There may be unnecessary crowds at her place of residence and at the theater. As Ronan said, her private life could really interfere with the theater's operations.........
The thought made Bridget's heart sink. To be honest, she wished she could just stay at the abbey. At least until the court case was over.
But when would that be? If Ain was determined to torment her, he could drag out this messy battle indefinitely, and it would be unkind to her, and unkind to Joseph, who had been so hospitable to her, to wait for it to end.
"You can't even keep that."
"Me?"
As if he hadn't heard her at all, he placed the chrysanthemum he'd brought on the grave. Unlike her wilted chrysanthemums, his had thick stems and fresh leaves.
Even that seemed to show the gap between him and her. Even though they were the same chrysanthemums, they were so different, so how much more so would humans be? There were groups that shouldn’t be together, but she overlooked and that was how things ended up like this.
Bridget laughed bitterly as she thought about it.

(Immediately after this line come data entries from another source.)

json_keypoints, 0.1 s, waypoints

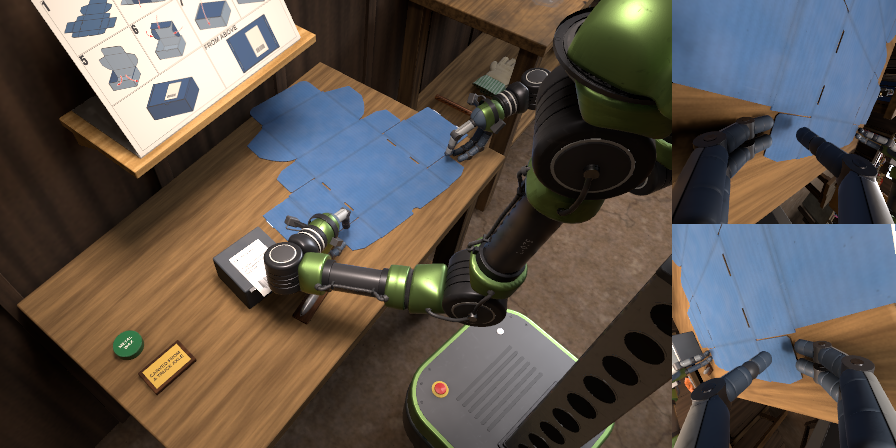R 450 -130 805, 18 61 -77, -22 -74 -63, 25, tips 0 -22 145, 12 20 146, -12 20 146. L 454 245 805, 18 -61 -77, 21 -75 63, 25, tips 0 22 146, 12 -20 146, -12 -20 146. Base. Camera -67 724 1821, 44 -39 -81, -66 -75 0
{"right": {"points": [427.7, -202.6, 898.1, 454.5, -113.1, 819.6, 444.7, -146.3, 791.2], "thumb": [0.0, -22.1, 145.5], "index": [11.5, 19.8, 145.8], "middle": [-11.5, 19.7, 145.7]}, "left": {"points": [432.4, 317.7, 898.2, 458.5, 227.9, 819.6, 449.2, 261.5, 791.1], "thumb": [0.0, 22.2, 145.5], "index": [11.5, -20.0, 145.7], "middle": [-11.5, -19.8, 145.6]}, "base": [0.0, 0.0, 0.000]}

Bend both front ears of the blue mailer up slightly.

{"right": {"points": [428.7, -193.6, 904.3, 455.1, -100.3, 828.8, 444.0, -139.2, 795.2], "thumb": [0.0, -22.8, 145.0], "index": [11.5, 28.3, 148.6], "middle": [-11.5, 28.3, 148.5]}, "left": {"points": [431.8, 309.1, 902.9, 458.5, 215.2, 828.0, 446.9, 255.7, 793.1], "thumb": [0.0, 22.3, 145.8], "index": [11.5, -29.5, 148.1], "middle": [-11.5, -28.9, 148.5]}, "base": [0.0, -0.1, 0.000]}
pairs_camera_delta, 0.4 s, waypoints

Now she felt a strange sense of entitlement.
"I think it was that uncle of yours who was louder than me."
"It's not your voice I'm pointing out."
Ain's jaw dropped at the blunt retort. After a moment of silence, he casually changed the subject. "I've told Fergus to crack down on the press even harder. There will be no photographs taken, and rest assured that any future stories will be vetted by us, and no more speculative stories will be allowed to run. They’d have to be insane to go to all this trouble to come near you or me."
"I see."
With that brief reply, silence fell once more.

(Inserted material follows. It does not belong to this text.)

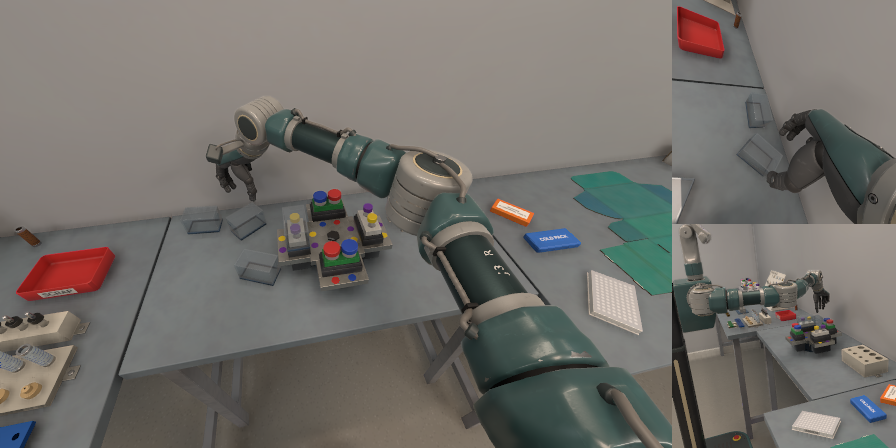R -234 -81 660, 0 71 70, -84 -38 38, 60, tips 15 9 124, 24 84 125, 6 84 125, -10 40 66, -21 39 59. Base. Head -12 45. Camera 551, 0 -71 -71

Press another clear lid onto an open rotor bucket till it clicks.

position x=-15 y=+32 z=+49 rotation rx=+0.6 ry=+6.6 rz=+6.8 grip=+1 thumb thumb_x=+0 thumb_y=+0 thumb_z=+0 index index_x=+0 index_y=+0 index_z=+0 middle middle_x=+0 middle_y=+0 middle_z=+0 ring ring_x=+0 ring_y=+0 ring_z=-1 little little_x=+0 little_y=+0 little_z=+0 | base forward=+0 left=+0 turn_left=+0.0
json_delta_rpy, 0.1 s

Bridget was making it clear with every fiber of her being that Ain's presence was very intrusive to her time of mourning.

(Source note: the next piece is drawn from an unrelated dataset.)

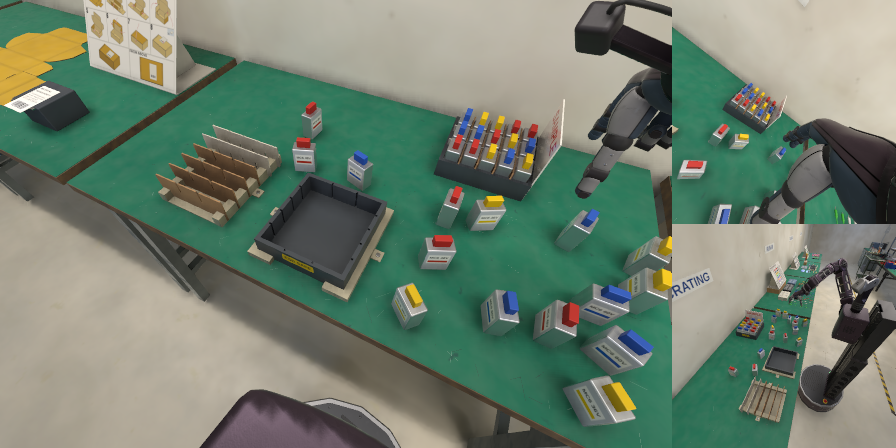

The tone of her voice was blatant enough that even the most casual observer couldn't help but notice. Ain felt the same way, and didn't want to stand by and watch. After all, he had paid his respects, so it was the least he could do.
Still, he couldn’t make himself leave and kept bringing up the subject.
"I heard the investigators have made contact with your doctor."
"And?"
"They found bloodstains in the mansion."
Bridget's slender shoulders visibly stiffened. Ain narrowed his eyes at her reaction and continued.
"In the room you were staying in, to be exact."
Bridget lowered her head. She was silent for a moment, then her lips curled slowly.
"If it were so poisonous, I would have sought out the blood of a beast and sprinkled it ..................."
Bridget looked up, spitting out a voice darker and more callous than before. Her face was pale, with only her cheeks stained pink. Her makeup-less face reflected her unhealthy condition.
"That's what the hired help told me, that they left blood all over your room because it was so hard to get rid of."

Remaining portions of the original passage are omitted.